Recover failed service and failed to fence node

Latest response

We have recently deployed Redhat + apache cluster and it's on production now, thanks also for the help of the community members. We have faced however two related issues that might be dangeours in the future.

The first issue is that if a service fails to stop for any reason then it will be marked as failed and will stop. We had once incident where apache stopped momentarily and this failuer was detected, but when rgmanager tried to stop the service, it failed to unmount one of the shared drives and as a result it marked the service as failed. This is dangeours because we have a service that stopped on one node and didn't failover to the other node although the other node was ready to accept the service. So how can we force rgmanager to keep trying to failover the service and how can force stopping the service on the first node?

The other issue which is also related but happened before deployment. When we configured the cluster, the configuration for the fencing was incorrect so when we were testing failover after a hard reset it was failing due to the fencing failure. This was fixed and now fencing is working. However again if fencing fails for any reason or if the node is stuck on shutdown for any particular reason we noticed that failover won't happen and again we will end up with a situation where one node is down and the other node is ready to accept the service but it can't because fencing has failed. So is there a way to force movin the server even if the fencing has failed. By the way we don't have a shared storage (GFS2), we use Active/Passive mode so even if fencing fails there are no risks on starting the service on the other node.

Again I appreciate your support.

Responses

About #1 If service is failed to stop then it will not be relocated to other node. This is required for avoiding any kind of corruption or running some of processes on both nodes at same time.

About #2 service will not be relocated to other cluster node if fencing is not succeeded. Reason is almost same as mentioned in for #1.

Best way to move further is check fencing is failing (or why node is hang) and correct it.

Hi,

reg #2,
In order to provide fault tolerance for resources and application high-availability the cluster suite must be able to restrict access to clustered resources in the event of a no de becoming errant. For example, should communication with a single node in the cluster fail the other nodes in the cluster must be able to restrict access to clustered resources such as shared storage so that the errant node cannot damage the clustered resources. This is accomplished by means of a "fence device."

A fence device is a device or system external to the system that can be used by the cluster to restrict access to shared resources by an errant node. The most comman fence devices are power fencing devices that allow the cluster to reboot or power-off the errant node.

Fencing is a fundamental part of the Red Hat Cluster infrastructure and it is therefore important to validate that it is working properly and that there is enough redundancy (multiple fence devices configured) and resiliency (reliable and available fencing mechanism) in place.

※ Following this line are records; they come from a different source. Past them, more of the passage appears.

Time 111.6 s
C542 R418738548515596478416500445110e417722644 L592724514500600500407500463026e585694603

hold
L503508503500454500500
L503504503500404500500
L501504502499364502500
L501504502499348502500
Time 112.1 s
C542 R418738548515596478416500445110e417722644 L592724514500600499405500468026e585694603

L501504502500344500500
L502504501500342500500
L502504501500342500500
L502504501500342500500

Fencing is the component of Red Hat Cluster Suite that cuts off access to a resource (hard disk, etc.) from a node if it loses contact with the rest of the nodes in the cluster.

So, when a node loses contact with the other nodes in the same cluster the cluster before taking any action that may involve the use of one of the resources used by the disconnected node needs to be sure that the node has released its resources. This can not be accomplished by contacting the node itself as the node is not more responsive therefore an external method is required. This external method is fencing. Without a fence device configured we do not have a way to know that the resources previously used by the disconnected node have been released. If we do not configure fence, the system may assume erroneously that the node has released its resources and this can lead to data corruption and data loss. Without a fence device configured data integrity can not be guaranteed.

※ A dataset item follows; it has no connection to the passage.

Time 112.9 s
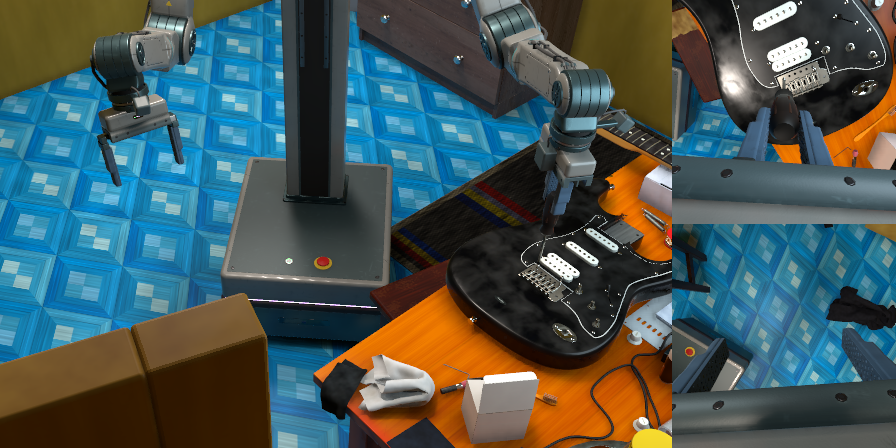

When the fencing is in progress no other cluster operation is allowed to run. This means that every operation performed on a cluster services will freeze until the fence operation is completed and that service will not failover. If the fencing does not succeed because of a fault in the fence device and no backup fence device is configured the cluster operations will be frozen until the problem is resolved, this is expected behavior to assure the errant node could not access the shared storage (lvm)/filesystem (ext3/4/xfs/GFS/GFS2).

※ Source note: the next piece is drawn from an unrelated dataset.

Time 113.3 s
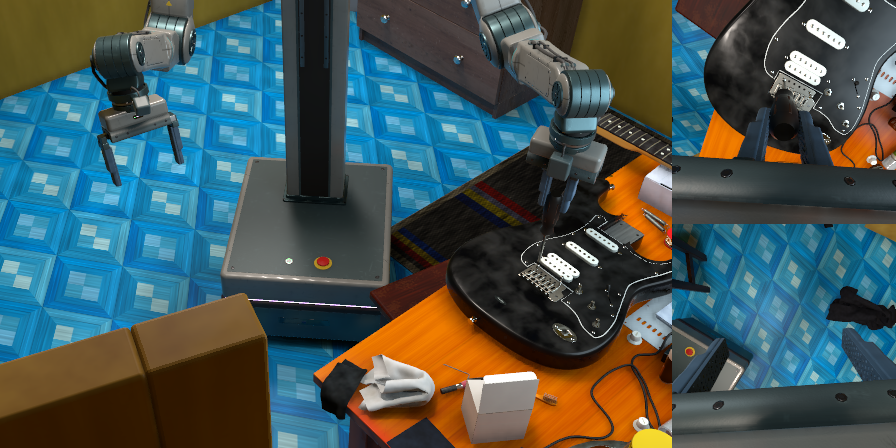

So, it would be suggested to please verify that fencing works in the event that a cluster node needs to be fenced off from the cluster. For detailed information on the importance of fencing please refer the following article:

"What is fencing and why is it important?"
 https://access.redhat.com/knowledge/solutions/15575

Cheers,
Milan.

With above explanations, I would like to add one more article to it which explains a possible way to avoid such issue by configuring a backup fence device. In which, if first fence device fails, cluster node would try for second fence device and if all gets well, cluster service should relocate the service to another node. Refer below article for more details and other possible ways to handle it:

Topic: "How can I prevent my Red Hat Enterprise Linux cluster from repeatedly failing to fence a node while the fence device is not accessible?"
--> https://access.redhat.com/knowledge/solutions/16657

If all configured fence levels fail, fenced will continued to loop through all fence levels until a fence level is successful. This is the standard behaviour. When this action takes place, the logs will be filled with messages from fence saying that the fence actions have failed.

In such a case the cluster will have its activities blocked, therefore GFS will be blocked, and no service failover can occur (but the services that are already running continue to run undisturbed). It is necessary to resume the fence action successfully, so that the cluster will unlock itself and continue operations.

This problem is more noticeable in clusters using one single fence method of the type iLO or DRAC, because in such cases, if the power to the machine is lost, the other node will try to fence it in a never-ending loop, because it will never be able to contact iLO or DRAC on the target machine, since it has no power.

Hope this helps :)